Priorités pour 2026 : inclusion, cohésion et lutte contre la drogue
Le président Gokhool rappelle que l’inclusion est « une priorité nationale ». Elle se concrétise par la mise en place d’un comité ministériel sur l’intégration sociale, visant à améliorer les conditions de vie des personnes les plus vulnérables et à renforcer la cohésion sociale. L’île Maurice continue également de s’engager dans le dialogue international, participant à des tables rondes et à des consultations avec les Nations unies.
La lutte contre la drogue constitue un autre point majeur. Pour le Président, « la guérison et la réinsertion sont possibles », citant l’exemple de jeunes ayant surmonté la dépendance et qui accompagnent désormais d’autres jeunes. Mgr Durhône rappelle, quant à lui, qu’il faudra mener « une lutte sans merci contre le trafic de drogue » et poursuivre la sensibilisation sur les dangers des addictions.
Sur la question des violences sur les réseaux sociaux, le Président appelle à un encadrement renforcé, non seulement légal, mais aussi académique, moral et spirituel.

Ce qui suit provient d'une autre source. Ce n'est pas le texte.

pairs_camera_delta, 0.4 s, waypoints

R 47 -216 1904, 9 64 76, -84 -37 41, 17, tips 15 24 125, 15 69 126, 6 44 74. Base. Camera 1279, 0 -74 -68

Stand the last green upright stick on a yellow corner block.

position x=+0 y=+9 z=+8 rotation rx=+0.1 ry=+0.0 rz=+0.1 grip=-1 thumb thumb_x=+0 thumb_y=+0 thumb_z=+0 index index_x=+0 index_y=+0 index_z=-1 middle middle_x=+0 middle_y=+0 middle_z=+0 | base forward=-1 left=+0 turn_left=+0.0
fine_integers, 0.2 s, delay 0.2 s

Des initiatives comme les compétitions nationales de dissertation sont évoquées pour promouvoir l’esprit critique, le respect et les valeurs citoyennes auprès de la jeunesse. Mgr Sténio André, tout en partageant cette préoccupation, met en garde contre la tentation de blâmer systématiquement les institutions : « Il est facile de blâmer les autres, l’État, l’Église ou encore les associations ». Pour lui, Noël appelle d’abord à une remise en question personnelle et collective.

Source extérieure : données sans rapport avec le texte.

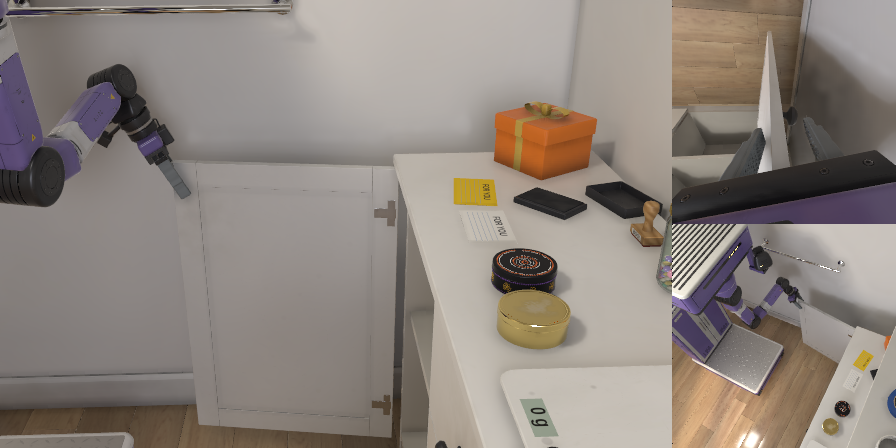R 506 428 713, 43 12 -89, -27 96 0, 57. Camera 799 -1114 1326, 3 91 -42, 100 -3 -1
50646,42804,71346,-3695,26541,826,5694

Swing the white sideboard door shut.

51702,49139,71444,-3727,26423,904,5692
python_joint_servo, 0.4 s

L’éducation et l’inclusion sociale sont également des priorités partagées. Mgr Durhône souligne la nécessité de réfléchir à « un projet éducatif au service de l’épanouissement de chaque enfant mauricien et qui ne laisse personne au bord du chemin ». Pour les évêques, la cohésion sociale repose sur la participation collective et sur la valorisation de la diversité religieuse, ethnique et culturelle, afin de construire une société plus juste, plus fraternelle et plus solidaire.
Optimisme et exigence de résultats : transformer l’espérance en action
Malgré la gravité des constats, les messages de fin d’année se rejoignent dans un refus du fatalisme. Dharam Gokhool se dit « résolument optimiste pour l’avenir », rappelant que « la résilience et le courage font partie de notre ADN national ». Il appelle à un leadership fondé sur « l’exemplarité, l’éthique et l’action », et souligne l’exigence d’obtenir « des résultats visibles et tangibles dans tout ce que nous entreprenons ».

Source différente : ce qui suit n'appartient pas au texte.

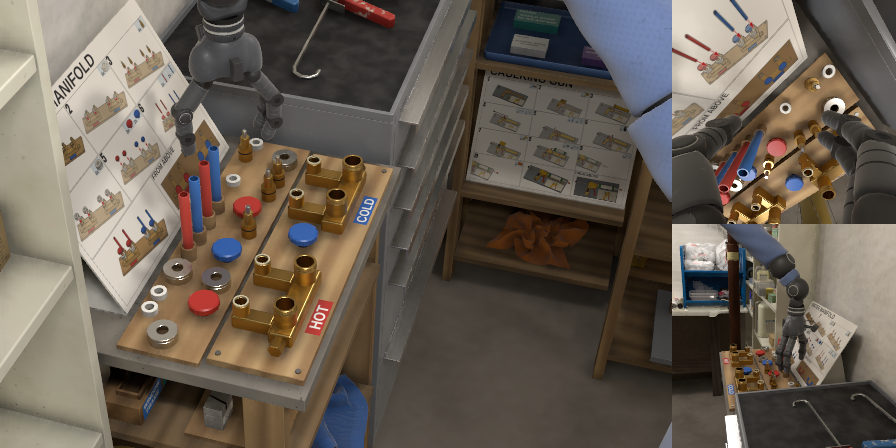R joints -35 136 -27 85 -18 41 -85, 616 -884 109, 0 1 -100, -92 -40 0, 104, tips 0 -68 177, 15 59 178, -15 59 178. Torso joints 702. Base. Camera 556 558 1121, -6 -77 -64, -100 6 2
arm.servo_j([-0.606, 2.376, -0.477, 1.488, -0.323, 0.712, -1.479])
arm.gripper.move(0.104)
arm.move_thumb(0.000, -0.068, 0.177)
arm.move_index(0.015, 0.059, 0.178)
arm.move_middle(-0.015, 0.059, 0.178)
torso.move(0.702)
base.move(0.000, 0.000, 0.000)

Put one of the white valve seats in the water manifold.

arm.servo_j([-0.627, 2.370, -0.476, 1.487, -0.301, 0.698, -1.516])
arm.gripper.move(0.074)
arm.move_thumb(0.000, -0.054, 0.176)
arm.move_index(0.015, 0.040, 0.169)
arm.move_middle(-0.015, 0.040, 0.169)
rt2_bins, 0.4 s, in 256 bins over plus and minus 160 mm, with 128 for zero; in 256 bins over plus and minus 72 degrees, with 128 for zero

Pour les évêques, l’espérance ne peut être dissociée de l’engagement. Mgr Durhône insiste sur la décision collective de « continuer à marcher ensemble » face aux défis sociaux et économiques, tandis que Mgr Sténio André souligne que chacun doit accepter sa part de responsabilité pour construire une société plus humaine et plus juste.
À travers ces messages, se dessine un tableau exigeant et réaliste : une société confrontée à de profondes fragilités, mais appelée, par la lucidité, l’action concrète et la responsabilité partagée, à transformer inquiétude et tensions en sursaut collectif et à faire de l’espérance un moteur de progrès durable.